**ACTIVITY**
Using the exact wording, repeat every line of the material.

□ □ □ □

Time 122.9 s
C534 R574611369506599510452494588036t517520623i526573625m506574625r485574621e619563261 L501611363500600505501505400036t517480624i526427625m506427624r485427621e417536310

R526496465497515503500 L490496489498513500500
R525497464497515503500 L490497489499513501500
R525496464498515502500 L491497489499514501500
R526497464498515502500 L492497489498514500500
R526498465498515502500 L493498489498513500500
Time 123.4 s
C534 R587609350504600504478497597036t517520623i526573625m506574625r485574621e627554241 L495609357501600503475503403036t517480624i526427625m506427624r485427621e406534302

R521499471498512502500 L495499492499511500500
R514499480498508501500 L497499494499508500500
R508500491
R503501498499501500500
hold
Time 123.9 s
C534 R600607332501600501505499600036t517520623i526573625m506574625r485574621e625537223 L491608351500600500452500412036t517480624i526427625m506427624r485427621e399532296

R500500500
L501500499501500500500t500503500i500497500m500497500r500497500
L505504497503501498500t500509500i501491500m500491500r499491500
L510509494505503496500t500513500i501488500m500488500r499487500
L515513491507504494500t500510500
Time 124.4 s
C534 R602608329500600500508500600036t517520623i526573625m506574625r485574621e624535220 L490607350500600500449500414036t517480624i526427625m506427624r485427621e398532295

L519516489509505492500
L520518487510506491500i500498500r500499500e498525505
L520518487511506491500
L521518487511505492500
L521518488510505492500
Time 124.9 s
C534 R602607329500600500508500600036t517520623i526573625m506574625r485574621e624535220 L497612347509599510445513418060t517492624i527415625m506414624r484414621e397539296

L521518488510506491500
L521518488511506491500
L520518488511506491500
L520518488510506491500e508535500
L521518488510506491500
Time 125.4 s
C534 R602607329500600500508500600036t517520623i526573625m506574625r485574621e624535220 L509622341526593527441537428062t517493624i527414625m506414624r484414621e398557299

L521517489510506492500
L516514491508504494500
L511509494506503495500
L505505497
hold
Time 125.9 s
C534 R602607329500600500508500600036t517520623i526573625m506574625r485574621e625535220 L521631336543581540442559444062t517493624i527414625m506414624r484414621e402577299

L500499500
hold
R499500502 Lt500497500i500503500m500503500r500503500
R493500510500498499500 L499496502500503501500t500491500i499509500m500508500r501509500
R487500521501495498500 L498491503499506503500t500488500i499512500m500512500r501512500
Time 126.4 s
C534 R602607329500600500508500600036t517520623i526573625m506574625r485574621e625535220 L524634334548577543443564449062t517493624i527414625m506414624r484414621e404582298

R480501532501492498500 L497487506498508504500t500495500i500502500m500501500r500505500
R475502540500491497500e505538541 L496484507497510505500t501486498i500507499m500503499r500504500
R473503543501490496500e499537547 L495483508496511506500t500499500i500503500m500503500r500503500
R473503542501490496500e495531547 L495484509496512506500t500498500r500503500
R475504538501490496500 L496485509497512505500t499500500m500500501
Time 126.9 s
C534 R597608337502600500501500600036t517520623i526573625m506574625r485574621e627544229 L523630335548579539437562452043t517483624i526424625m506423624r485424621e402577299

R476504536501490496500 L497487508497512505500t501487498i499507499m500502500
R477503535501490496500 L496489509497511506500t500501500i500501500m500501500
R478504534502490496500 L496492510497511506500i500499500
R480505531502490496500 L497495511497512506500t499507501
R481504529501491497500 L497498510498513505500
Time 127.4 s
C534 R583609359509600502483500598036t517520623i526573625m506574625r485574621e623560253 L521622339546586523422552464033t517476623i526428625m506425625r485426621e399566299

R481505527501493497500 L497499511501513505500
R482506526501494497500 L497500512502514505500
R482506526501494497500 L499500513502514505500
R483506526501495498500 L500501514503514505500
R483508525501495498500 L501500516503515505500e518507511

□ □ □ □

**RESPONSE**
Time 122.9 s
C534 R574611369506599510452494588036t517520623i526573625m506574625r485574621e619563261 L501611363500600505501505400036t517480624i526427625m506427624r485427621e417536310

R526496465497515503500 L490496489498513500500
R525497464497515503500 L490497489499513501500
R525496464498515502500 L491497489499514501500
R526497464498515502500 L492497489498514500500
R526498465498515502500 L493498489498513500500
Time 123.4 s
C534 R587609350504600504478497597036t517520623i526573625m506574625r485574621e627554241 L495609357501600503475503403036t517480624i526427625m506427624r485427621e406534302

R521499471498512502500 L495499492499511500500
R514499480498508501500 L497499494499508500500
R508500491
R503501498499501500500
hold
Time 123.9 s
C534 R600607332501600501505499600036t517520623i526573625m506574625r485574621e625537223 L491608351500600500452500412036t517480624i526427625m506427624r485427621e399532296

R500500500
L501500499501500500500t500503500i500497500m500497500r500497500
L505504497503501498500t500509500i501491500m500491500r499491500
L510509494505503496500t500513500i501488500m500488500r499487500
L515513491507504494500t500510500
Time 124.4 s
C534 R602608329500600500508500600036t517520623i526573625m506574625r485574621e624535220 L490607350500600500449500414036t517480624i526427625m506427624r485427621e398532295

L519516489509505492500
L520518487510506491500i500498500r500499500e498525505
L520518487511506491500
L521518487511505492500
L521518488510505492500
Time 124.9 s
C534 R602607329500600500508500600036t517520623i526573625m506574625r485574621e624535220 L497612347509599510445513418060t517492624i527415625m506414624r484414621e397539296

L521518488510506491500
L521518488511506491500
L520518488511506491500
L520518488510506491500e508535500
L521518488510506491500
Time 125.4 s
C534 R602607329500600500508500600036t517520623i526573625m506574625r485574621e624535220 L509622341526593527441537428062t517493624i527414625m506414624r484414621e398557299

L521517489510506492500
L516514491508504494500
L511509494506503495500
L505505497
hold
Time 125.9 s
C534 R602607329500600500508500600036t517520623i526573625m506574625r485574621e625535220 L521631336543581540442559444062t517493624i527414625m506414624r484414621e402577299

L500499500
hold
R499500502 Lt500497500i500503500m500503500r500503500
R493500510500498499500 L499496502500503501500t500491500i499509500m500508500r501509500
R487500521501495498500 L498491503499506503500t500488500i499512500m500512500r501512500
Time 126.4 s
C534 R602607329500600500508500600036t517520623i526573625m506574625r485574621e625535220 L524634334548577543443564449062t517493624i527414625m506414624r484414621e404582298

R480501532501492498500 L497487506498508504500t500495500i500502500m500501500r500505500
R475502540500491497500e505538541 L496484507497510505500t501486498i500507499m500503499r500504500
R473503543501490496500e499537547 L495483508496511506500t500499500i500503500m500503500r500503500
R473503542501490496500e495531547 L495484509496512506500t500498500r500503500
R475504538501490496500 L496485509497512505500t499500500m500500501
Time 126.9 s
C534 R597608337502600500501500600036t517520623i526573625m506574625r485574621e627544229 L523630335548579539437562452043t517483624i526424625m506423624r485424621e402577299

R476504536501490496500 L497487508497512505500t501487498i499507499m500502500
R477503535501490496500 L496489509497511506500t500501500i500501500m500501500
R478504534502490496500 L496492510497511506500i500499500
R480505531502490496500 L497495511497512506500t499507501
R481504529501491497500 L497498510498513505500
Time 127.4 s
C534 R583609359509600502483500598036t517520623i526573625m506574625r485574621e623560253 L521622339546586523422552464033t517476623i526428625m506425625r485426621e399566299

R481505527501493497500 L497499511501513505500
R482506526501494497500 L497500512502514505500
R482506526501494497500 L499500513502514505500
R483506526501495498500 L500501514503514505500
R483508525501495498500 L501500516503515505500e518507511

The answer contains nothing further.